Implementation in the Daily Routine of Industries

In cooperation with the BASF SE the gain of this approach used in modeling, simulation and optimization in chemical production plants is demonstrated. The method is implemented user-friendly for the daily routine of industries.

Grey Box Model for Complete Process Optimization

The virtualization of chemical manufacturing plants in a model and the subsequent, model-based optimization are key steps towards innovation, as well as for efficiency and quality improvements. The success of this approach crucially depends on the reliability of the models. ITWM and BASF SE are developing, in a bi-lateral cooperation project, hybrid-modeling methods that integrate physical-chemical know-how ("white") with data-driven approaches ("black"). The methods are used at the BASF flowsheet simulator so as to be available for the everyday work of the process engineers.

A typical chemical production process includes a chemical reactor for material transformations, with the educt from the reaction being is fed into a purification process, for example, distillation. To model this process in a flowsheet simulator, not only is knowledge of the chemical reactions required, but also the thermodynamics to describe the destillation must be known. 

The situation where knowledge of the stoichiometries and reaction constants is incomplete is quite typical in industrial practice, whereas the distillation processes are well known. Besides this physical White Box knowledge, historical process data is available for a variety of measured operating points.

 

First Step: Short-Cut Model

The goal of the project is to generate information from the process data that can be used to close the gaps of the physical models. To this end, the first step is to replace the reactor with a simplified short-cut model, which contains – together with the purification model – all existing physical equations. The reconciliation performed using the model enable predictions that are as close as possible to the observed measurements for the real plant.

Schematic shows a flowsheet
© ITWM

Schematic shows a flowsheet with a reaction unit for material transformation and two distillation columns for purification; the circles symbolize measuring points (T: Temperature reading, F: Flow measurement, Q: Measured cooling capacity)

A reconciliation consists of the minimization of a sum of squares, where the squared difference between model predictions and observed measurement points is as low as possible. Each term is weighted with the inverse variance of the measurement point. Since the variances are often vague and the adjustments to the various measurement variables are conflicting, this step includes not just one, but a set of reconciliation problems with optional user interaction. The result of this step is reliable soft sensor data about the inputs and outputs of the reactor.

 

Second Step: Identification of a Model

he second step consists of the identification of a model for the insufficiently modeled apparatus – in this case, the reactor – on the basis of the soft sensor data. Various methods are available, for example, regression methods with predefined functions, but also artificial neural networks with back propagation training. Quantitative statements about the confidence intervals and prediction errors are possible using statistical methods. In addition, the parameters for which only unreliable estimates exist can be separated from those that are identifiable with high accuracy.

 

Third step: Generate total model

In a third step, the data-driven model from step 2 is inserted in the flowsheet to generate a compleee model of the process. This is by no means a trivial step for several reasons: Besides ensuring the solvability of the whole system, the extrapolability for a complete process optimization must also be assured.

This is carried out using optimization processes that not only account for the multi-criteria nature of the problem, but are also able to deal with uncertainties.
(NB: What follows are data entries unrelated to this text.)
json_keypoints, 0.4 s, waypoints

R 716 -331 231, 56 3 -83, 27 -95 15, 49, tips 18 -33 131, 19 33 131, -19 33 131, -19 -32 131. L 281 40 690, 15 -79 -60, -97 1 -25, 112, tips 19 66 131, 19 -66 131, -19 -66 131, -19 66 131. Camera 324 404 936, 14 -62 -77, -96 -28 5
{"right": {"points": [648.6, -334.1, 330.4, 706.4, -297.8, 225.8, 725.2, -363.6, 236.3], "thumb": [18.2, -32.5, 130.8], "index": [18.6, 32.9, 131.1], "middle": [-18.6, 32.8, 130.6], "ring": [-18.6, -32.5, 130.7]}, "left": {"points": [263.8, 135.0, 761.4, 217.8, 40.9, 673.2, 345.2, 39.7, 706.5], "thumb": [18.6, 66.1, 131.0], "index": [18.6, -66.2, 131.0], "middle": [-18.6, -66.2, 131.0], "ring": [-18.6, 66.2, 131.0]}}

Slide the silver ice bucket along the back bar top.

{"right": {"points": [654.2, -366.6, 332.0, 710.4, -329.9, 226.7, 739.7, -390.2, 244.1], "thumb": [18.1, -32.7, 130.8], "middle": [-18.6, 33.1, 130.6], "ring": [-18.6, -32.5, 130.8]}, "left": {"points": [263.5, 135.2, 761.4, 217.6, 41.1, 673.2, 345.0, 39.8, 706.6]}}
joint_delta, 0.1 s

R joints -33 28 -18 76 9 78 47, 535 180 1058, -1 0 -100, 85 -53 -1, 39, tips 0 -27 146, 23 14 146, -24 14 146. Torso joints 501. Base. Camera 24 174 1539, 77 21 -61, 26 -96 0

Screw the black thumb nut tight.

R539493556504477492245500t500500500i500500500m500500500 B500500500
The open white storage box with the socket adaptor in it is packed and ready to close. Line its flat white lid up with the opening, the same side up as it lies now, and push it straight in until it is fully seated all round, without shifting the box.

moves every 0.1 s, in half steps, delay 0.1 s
These methods include robust and stochastic optimization.

Workflow
© ITWM/iStockphoto

Learning from data: Typical workflow with modeling, simulation, optimization, including data for near reality models.

Robust Optimization: best possible Design of the worst possible Scenario

The generally continuous uncertainty of the model parameters is described by a discrete selection of scenarios. The selection of the scenarios ensures the greatest possible representation of the uncertainties; strategies for statistical experimental design are available as are randomized approaches.

The impact of these scenarios on the target function is calculated and quantified by means of sensi-tivity measures. The aim of robust optimization is the best possible design of the worst possible sce-nario. This optimization strategy is performed on a multi-criteria basis, taking into account the many competing objectives. Furthermore, the above mentioned sensitivity measures can be defined as target functions – in addition to those already provided – and minimized (for minimized sensitivity to uncertainties) or maximized (for maximized sensitivity, for example, when experimental design is important). In this way, it is possible to study the cost of a more or less sensitive process design relative to other business targets.

Practical experience shows, in many cases, a relatively small adjustment to the process design is sufficient to achieve a significant improvement in robustness. If the uncertainty in the model's predictions is still too great after preparing the Grey Box model, a model-based, multi-criteria experimental de-sign is developed where the data generated from the experiment is maximized while meeting other business targets to the fullest extent possible.

An important next step is the fine tuning of the data-based methods to facilitate the integration of limiting conditions such as balance equations. This effects, for example, the topology of the artificial neural network being used. It is also interesting to see to what extent the White Box environment can ensure the reduction of confidence intervals that result from the data-driven model identification. This is especially important for process optimization under uncertain model parameters.